The below commentary was originally published in American Purpose.

This past year, Ukrainians have fought bravely for their independence, surprising the world with their willingness and ability to fight and becoming a darling to the West. They’re defending European security, it’s said, fighting for Western values. Washington has led. The United States has provided roughly $23 billion in military assistance–the UK ranks second with an estimated $4 billion–with an additional $10 billion in humanitarian aid. In addition, it has been chiefly American intelligence and US-supplied weaponry that have positioned Ukrainian forces to defend against Russian invaders. American leadership has inspired others. The German Leopards have been freed up. Even French President Emmanuel Macron says his country will stand with Ukraine for as long as it takes.

The closer one otherwise gets to the front lines—to the menace, the predator—the clearer the threat becomes. Central and Eastern Europeans in particular (with the notable exception of Hungary) have shown unprecedented solidarity. Polish Prime Minister Mateusz Morawiecki organized the first visit of European leaders to Ukraine in March of last year. His remarks at the time were, “We know you are fighting not only for your homes, for your freedom, for your security, but also for ours.”

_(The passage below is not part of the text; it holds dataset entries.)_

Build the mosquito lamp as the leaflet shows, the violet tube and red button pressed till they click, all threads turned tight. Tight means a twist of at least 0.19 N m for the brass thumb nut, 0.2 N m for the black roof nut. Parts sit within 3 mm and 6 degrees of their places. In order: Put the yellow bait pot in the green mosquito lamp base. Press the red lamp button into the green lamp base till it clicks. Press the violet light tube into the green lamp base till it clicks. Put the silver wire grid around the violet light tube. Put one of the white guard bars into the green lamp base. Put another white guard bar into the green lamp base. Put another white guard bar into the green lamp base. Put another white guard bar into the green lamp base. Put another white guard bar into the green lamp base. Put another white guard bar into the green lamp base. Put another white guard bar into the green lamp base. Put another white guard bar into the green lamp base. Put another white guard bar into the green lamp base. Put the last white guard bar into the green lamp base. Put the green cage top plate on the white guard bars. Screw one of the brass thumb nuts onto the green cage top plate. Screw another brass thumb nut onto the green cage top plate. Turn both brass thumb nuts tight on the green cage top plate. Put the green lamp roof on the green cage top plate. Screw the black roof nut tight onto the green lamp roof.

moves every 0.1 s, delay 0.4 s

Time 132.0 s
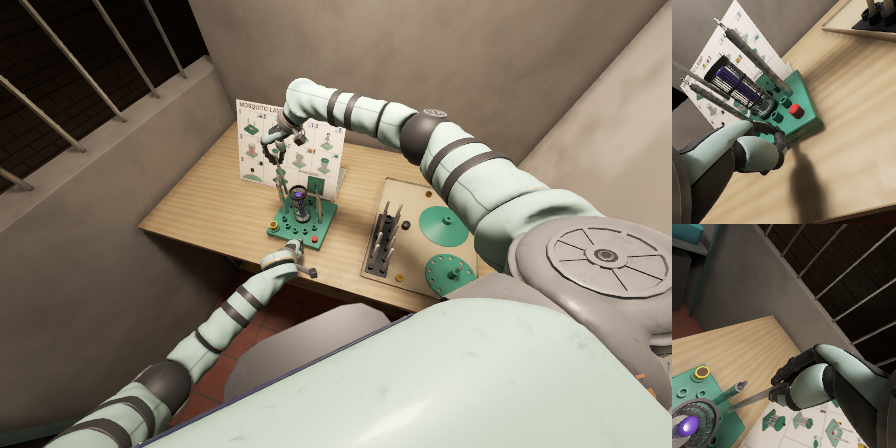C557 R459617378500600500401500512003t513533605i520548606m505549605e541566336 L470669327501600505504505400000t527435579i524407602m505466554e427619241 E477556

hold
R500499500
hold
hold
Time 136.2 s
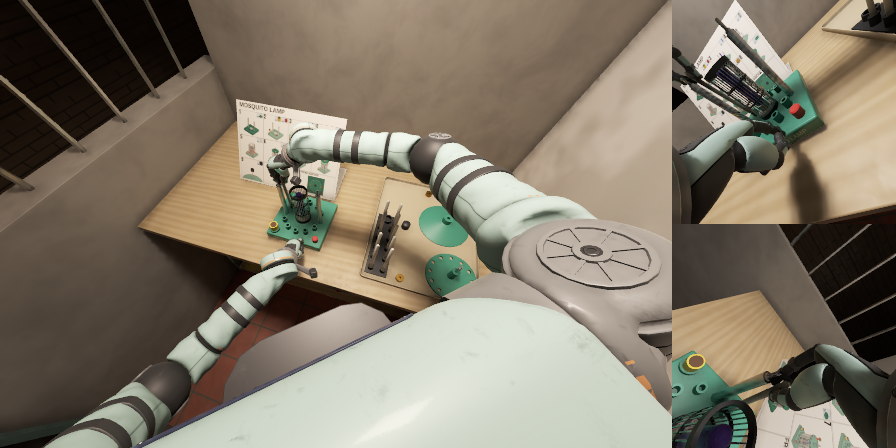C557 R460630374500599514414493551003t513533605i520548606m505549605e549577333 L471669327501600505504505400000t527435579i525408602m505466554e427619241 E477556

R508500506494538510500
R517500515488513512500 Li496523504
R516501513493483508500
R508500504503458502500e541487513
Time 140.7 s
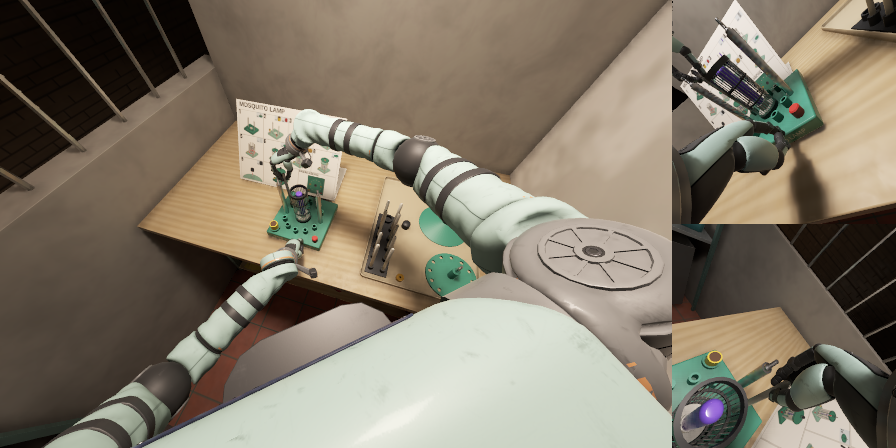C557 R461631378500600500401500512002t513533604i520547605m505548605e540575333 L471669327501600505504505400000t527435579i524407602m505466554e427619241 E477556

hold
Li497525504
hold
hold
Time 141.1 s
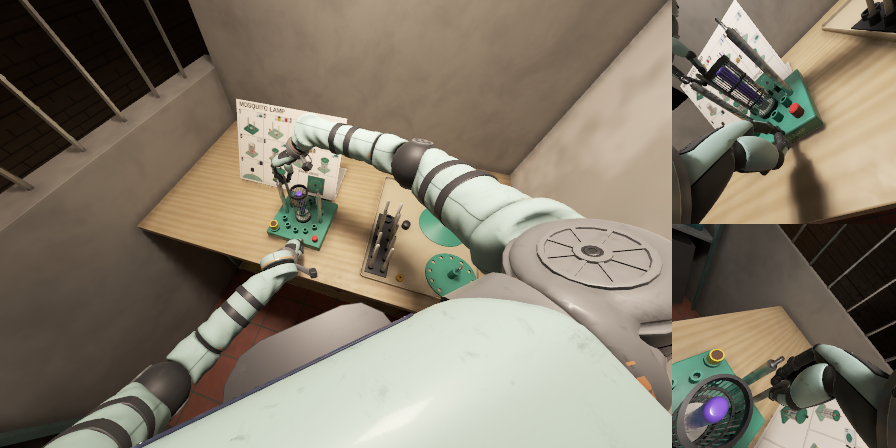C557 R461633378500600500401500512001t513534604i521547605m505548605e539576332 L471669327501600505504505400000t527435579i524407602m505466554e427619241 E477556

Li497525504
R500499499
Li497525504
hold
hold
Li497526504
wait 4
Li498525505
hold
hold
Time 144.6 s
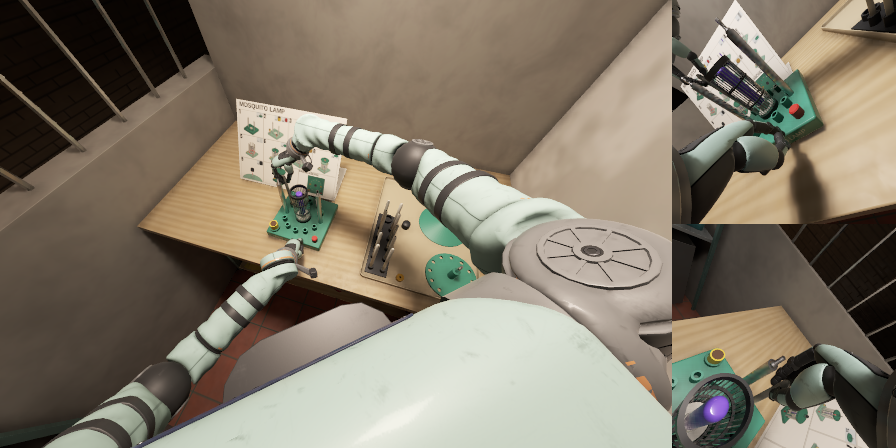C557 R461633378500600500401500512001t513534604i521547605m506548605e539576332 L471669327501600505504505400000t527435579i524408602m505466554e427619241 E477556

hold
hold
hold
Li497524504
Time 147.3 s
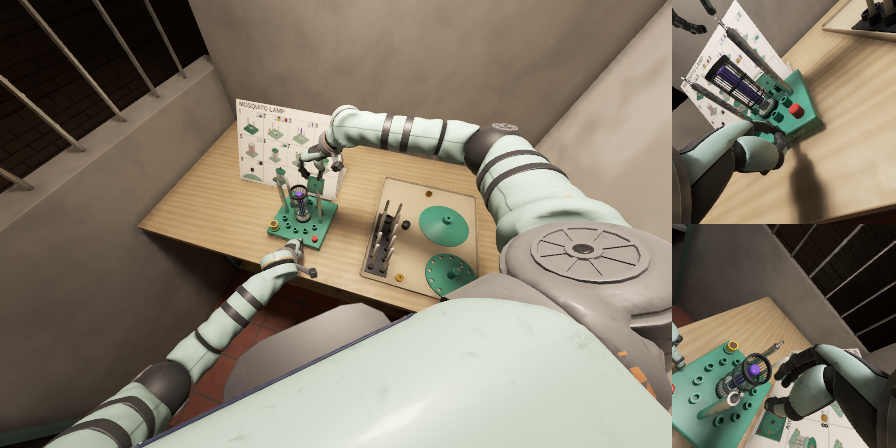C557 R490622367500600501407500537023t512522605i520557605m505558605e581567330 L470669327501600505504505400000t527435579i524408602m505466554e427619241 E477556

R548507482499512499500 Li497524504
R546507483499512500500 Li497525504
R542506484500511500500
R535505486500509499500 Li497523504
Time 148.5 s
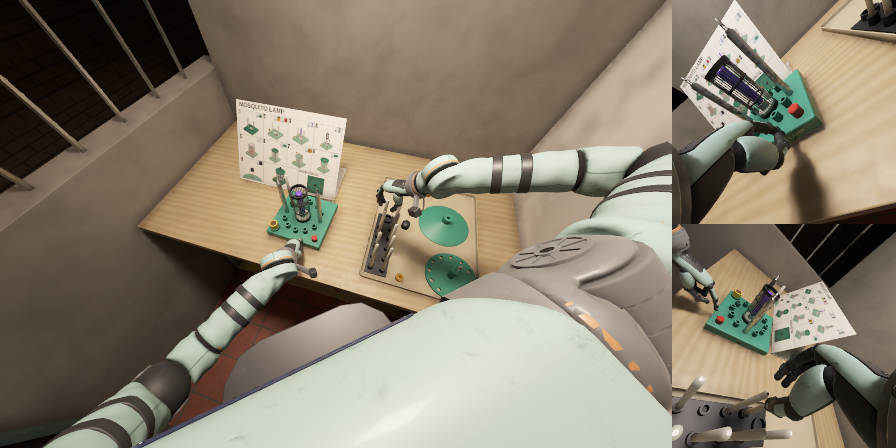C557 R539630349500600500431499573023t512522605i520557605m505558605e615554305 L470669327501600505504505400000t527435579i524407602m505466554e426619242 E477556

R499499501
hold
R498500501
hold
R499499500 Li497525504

This resonates deeply across Eastern Europe. But to what extent does it further west? One year into the war, the United States and its closest partners have yet to articulate clear war aims, while Ukraine’s elected government is crystal clear.

After the fall of the Soviet Union, some in the West seemed to think that the project of “Europe whole and free” was a light lift—pushing rocks down a hill. Eastern Europeans were skeptical. We wanted agency. We wanted insurance against Russian revanchism and were often dismayed when our concerns were dismissed as outdated and emotional. We grimaced as one American administration after another tried its Russia reset. Those able to join NATO were relieved.

Of course, it was heartening to hear European Commission President Ursula von der Leyen say last year that Western Europeans should have listened to their neighbors to the east about Russia. But there is yet to be a clear assertion by the EU that we must aim for a thorough defeat of Russia. The war is far from over, and Western allies are still bickering over whether to give Ukrainians the full and proper means to defend themselves.

While some Western leaders fear escalation, some of us closer to the action are more concerned about another frozen conflict, with the Kremlin’s war criminal still at large, European security compromised, and America chastened.